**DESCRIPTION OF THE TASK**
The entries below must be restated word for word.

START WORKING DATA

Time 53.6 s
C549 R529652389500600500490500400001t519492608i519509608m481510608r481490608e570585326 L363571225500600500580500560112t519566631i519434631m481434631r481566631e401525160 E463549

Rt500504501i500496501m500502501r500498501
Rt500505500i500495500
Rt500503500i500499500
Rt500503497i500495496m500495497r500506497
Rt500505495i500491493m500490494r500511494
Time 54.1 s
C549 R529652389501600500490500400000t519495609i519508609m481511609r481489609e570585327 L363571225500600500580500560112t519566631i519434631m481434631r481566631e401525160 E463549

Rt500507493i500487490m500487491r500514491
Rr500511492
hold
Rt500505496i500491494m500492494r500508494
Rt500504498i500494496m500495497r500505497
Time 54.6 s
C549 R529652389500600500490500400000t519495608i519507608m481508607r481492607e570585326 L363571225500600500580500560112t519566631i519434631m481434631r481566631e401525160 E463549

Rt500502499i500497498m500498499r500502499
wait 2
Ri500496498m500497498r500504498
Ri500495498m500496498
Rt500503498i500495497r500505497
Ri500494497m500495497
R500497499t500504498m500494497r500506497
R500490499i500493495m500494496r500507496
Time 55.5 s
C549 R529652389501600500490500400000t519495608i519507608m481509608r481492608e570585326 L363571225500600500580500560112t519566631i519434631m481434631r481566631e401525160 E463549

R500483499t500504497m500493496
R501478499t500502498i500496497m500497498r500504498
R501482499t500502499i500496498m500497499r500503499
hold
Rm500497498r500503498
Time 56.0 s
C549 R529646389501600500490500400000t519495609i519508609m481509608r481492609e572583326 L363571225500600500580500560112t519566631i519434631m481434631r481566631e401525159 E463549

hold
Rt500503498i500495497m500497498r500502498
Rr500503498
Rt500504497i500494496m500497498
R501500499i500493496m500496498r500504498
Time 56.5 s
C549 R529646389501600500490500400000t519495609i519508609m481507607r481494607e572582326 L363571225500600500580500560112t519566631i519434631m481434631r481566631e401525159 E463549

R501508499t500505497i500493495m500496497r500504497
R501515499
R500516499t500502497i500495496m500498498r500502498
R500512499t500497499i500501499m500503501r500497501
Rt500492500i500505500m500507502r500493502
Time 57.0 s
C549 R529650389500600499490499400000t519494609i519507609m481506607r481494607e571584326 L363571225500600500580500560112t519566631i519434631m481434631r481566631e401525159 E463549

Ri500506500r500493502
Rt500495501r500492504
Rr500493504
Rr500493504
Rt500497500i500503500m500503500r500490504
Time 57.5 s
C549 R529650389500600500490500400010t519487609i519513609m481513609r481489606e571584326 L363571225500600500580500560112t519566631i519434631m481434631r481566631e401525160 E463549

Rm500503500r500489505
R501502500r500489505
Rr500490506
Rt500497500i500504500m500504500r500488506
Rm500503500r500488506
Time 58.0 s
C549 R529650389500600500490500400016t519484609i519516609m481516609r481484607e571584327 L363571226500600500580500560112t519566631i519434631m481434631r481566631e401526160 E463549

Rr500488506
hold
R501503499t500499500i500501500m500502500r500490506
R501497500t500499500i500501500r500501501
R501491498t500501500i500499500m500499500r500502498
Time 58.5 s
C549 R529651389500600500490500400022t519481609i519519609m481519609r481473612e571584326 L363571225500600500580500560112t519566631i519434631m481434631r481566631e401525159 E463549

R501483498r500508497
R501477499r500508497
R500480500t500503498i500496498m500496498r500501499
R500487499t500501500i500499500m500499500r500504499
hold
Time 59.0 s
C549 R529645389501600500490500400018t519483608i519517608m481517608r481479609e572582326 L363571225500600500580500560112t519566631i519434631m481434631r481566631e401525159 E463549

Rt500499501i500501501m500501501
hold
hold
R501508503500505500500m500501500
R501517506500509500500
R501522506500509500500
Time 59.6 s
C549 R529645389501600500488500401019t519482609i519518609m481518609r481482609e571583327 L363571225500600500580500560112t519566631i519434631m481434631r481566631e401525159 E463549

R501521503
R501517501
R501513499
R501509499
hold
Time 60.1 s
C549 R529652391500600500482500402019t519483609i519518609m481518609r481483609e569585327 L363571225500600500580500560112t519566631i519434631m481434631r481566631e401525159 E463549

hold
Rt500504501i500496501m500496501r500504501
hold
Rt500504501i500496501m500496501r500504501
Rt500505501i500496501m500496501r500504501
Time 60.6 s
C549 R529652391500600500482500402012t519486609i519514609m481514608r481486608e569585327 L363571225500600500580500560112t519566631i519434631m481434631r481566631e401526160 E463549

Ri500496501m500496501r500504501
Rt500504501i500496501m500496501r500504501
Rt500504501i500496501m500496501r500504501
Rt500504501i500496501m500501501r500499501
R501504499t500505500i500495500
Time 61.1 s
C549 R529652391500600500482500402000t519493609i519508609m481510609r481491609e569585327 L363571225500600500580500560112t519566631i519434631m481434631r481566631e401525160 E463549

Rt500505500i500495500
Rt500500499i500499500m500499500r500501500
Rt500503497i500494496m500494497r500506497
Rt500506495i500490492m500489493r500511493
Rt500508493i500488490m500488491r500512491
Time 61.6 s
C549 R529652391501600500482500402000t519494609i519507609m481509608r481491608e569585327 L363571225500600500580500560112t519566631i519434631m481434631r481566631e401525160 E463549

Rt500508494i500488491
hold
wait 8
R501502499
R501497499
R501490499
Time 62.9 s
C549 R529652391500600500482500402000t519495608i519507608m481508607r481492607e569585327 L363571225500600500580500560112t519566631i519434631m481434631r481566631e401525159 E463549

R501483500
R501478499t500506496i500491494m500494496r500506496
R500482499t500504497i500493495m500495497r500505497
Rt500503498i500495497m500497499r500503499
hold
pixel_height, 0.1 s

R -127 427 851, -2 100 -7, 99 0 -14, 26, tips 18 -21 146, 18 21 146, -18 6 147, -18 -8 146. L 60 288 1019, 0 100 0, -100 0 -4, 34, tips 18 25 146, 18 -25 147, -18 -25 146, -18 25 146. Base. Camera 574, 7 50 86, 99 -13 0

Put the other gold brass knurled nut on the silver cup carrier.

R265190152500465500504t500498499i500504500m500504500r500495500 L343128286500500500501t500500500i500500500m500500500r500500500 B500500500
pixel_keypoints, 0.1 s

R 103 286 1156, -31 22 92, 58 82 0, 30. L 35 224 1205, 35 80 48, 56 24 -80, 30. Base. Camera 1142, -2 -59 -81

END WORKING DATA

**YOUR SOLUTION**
Time 53.6 s
C549 R529652389500600500490500400001t519492608i519509608m481510608r481490608e570585326 L363571225500600500580500560112t519566631i519434631m481434631r481566631e401525160 E463549

Rt500504501i500496501m500502501r500498501
Rt500505500i500495500
Rt500503500i500499500
Rt500503497i500495496m500495497r500506497
Rt500505495i500491493m500490494r500511494
Time 54.1 s
C549 R529652389501600500490500400000t519495609i519508609m481511609r481489609e570585327 L363571225500600500580500560112t519566631i519434631m481434631r481566631e401525160 E463549

Rt500507493i500487490m500487491r500514491
Rr500511492
hold
Rt500505496i500491494m500492494r500508494
Rt500504498i500494496m500495497r500505497
Time 54.6 s
C549 R529652389500600500490500400000t519495608i519507608m481508607r481492607e570585326 L363571225500600500580500560112t519566631i519434631m481434631r481566631e401525160 E463549

Rt500502499i500497498m500498499r500502499
wait 2
Ri500496498m500497498r500504498
Ri500495498m500496498
Rt500503498i500495497r500505497
Ri500494497m500495497
R500497499t500504498m500494497r500506497
R500490499i500493495m500494496r500507496
Time 55.5 s
C549 R529652389501600500490500400000t519495608i519507608m481509608r481492608e570585326 L363571225500600500580500560112t519566631i519434631m481434631r481566631e401525160 E463549

R500483499t500504497m500493496
R501478499t500502498i500496497m500497498r500504498
R501482499t500502499i500496498m500497499r500503499
hold
Rm500497498r500503498
Time 56.0 s
C549 R529646389501600500490500400000t519495609i519508609m481509608r481492609e572583326 L363571225500600500580500560112t519566631i519434631m481434631r481566631e401525159 E463549

hold
Rt500503498i500495497m500497498r500502498
Rr500503498
Rt500504497i500494496m500497498
R501500499i500493496m500496498r500504498
Time 56.5 s
C549 R529646389501600500490500400000t519495609i519508609m481507607r481494607e572582326 L363571225500600500580500560112t519566631i519434631m481434631r481566631e401525159 E463549

R501508499t500505497i500493495m500496497r500504497
R501515499
R500516499t500502497i500495496m500498498r500502498
R500512499t500497499i500501499m500503501r500497501
Rt500492500i500505500m500507502r500493502
Time 57.0 s
C549 R529650389500600499490499400000t519494609i519507609m481506607r481494607e571584326 L363571225500600500580500560112t519566631i519434631m481434631r481566631e401525159 E463549

Ri500506500r500493502
Rt500495501r500492504
Rr500493504
Rr500493504
Rt500497500i500503500m500503500r500490504
Time 57.5 s
C549 R529650389500600500490500400010t519487609i519513609m481513609r481489606e571584326 L363571225500600500580500560112t519566631i519434631m481434631r481566631e401525160 E463549

Rm500503500r500489505
R501502500r500489505
Rr500490506
Rt500497500i500504500m500504500r500488506
Rm500503500r500488506
Time 58.0 s
C549 R529650389500600500490500400016t519484609i519516609m481516609r481484607e571584327 L363571226500600500580500560112t519566631i519434631m481434631r481566631e401526160 E463549

Rr500488506
hold
R501503499t500499500i500501500m500502500r500490506
R501497500t500499500i500501500r500501501
R501491498t500501500i500499500m500499500r500502498
Time 58.5 s
C549 R529651389500600500490500400022t519481609i519519609m481519609r481473612e571584326 L363571225500600500580500560112t519566631i519434631m481434631r481566631e401525159 E463549

R501483498r500508497
R501477499r500508497
R500480500t500503498i500496498m500496498r500501499
R500487499t500501500i500499500m500499500r500504499
hold
Time 59.0 s
C549 R529645389501600500490500400018t519483608i519517608m481517608r481479609e572582326 L363571225500600500580500560112t519566631i519434631m481434631r481566631e401525159 E463549

Rt500499501i500501501m500501501
hold
hold
R501508503500505500500m500501500
R501517506500509500500
R501522506500509500500
Time 59.6 s
C549 R529645389501600500488500401019t519482609i519518609m481518609r481482609e571583327 L363571225500600500580500560112t519566631i519434631m481434631r481566631e401525159 E463549

R501521503
R501517501
R501513499
R501509499
hold
Time 60.1 s
C549 R529652391500600500482500402019t519483609i519518609m481518609r481483609e569585327 L363571225500600500580500560112t519566631i519434631m481434631r481566631e401525159 E463549

hold
Rt500504501i500496501m500496501r500504501
hold
Rt500504501i500496501m500496501r500504501
Rt500505501i500496501m500496501r500504501
Time 60.6 s
C549 R529652391500600500482500402012t519486609i519514609m481514608r481486608e569585327 L363571225500600500580500560112t519566631i519434631m481434631r481566631e401526160 E463549

Ri500496501m500496501r500504501
Rt500504501i500496501m500496501r500504501
Rt500504501i500496501m500496501r500504501
Rt500504501i500496501m500501501r500499501
R501504499t500505500i500495500
Time 61.1 s
C549 R529652391500600500482500402000t519493609i519508609m481510609r481491609e569585327 L363571225500600500580500560112t519566631i519434631m481434631r481566631e401525160 E463549

Rt500505500i500495500
Rt500500499i500499500m500499500r500501500
Rt500503497i500494496m500494497r500506497
Rt500506495i500490492m500489493r500511493
Rt500508493i500488490m500488491r500512491
Time 61.6 s
C549 R529652391501600500482500402000t519494609i519507609m481509608r481491608e569585327 L363571225500600500580500560112t519566631i519434631m481434631r481566631e401525160 E463549

Rt500508494i500488491
hold
wait 8
R501502499
R501497499
R501490499
Time 62.9 s
C549 R529652391500600500482500402000t519495608i519507608m481508607r481492607e569585327 L363571225500600500580500560112t519566631i519434631m481434631r481566631e401525159 E463549

R501483500
R501478499t500506496i500491494m500494496r500506496
R500482499t500504497i500493495m500495497r500505497
Rt500503498i500495497m500497499r500503499
hold
pixel_height, 0.1 s

R -127 427 851, -2 100 -7, 99 0 -14, 26, tips 18 -21 146, 18 21 146, -18 6 147, -18 -8 146. L 60 288 1019, 0 100 0, -100 0 -4, 34, tips 18 25 146, 18 -25 147, -18 -25 146, -18 25 146. Base. Camera 574, 7 50 86, 99 -13 0

Put the other gold brass knurled nut on the silver cup carrier.

R265190152500465500504t500498499i500504500m500504500r500495500 L343128286500500500501t500500500i500500500m500500500r500500500 B500500500
pixel_keypoints, 0.1 s

R 103 286 1156, -31 22 92, 58 82 0, 30. L 35 224 1205, 35 80 48, 56 24 -80, 30. Base. Camera 1142, -2 -59 -81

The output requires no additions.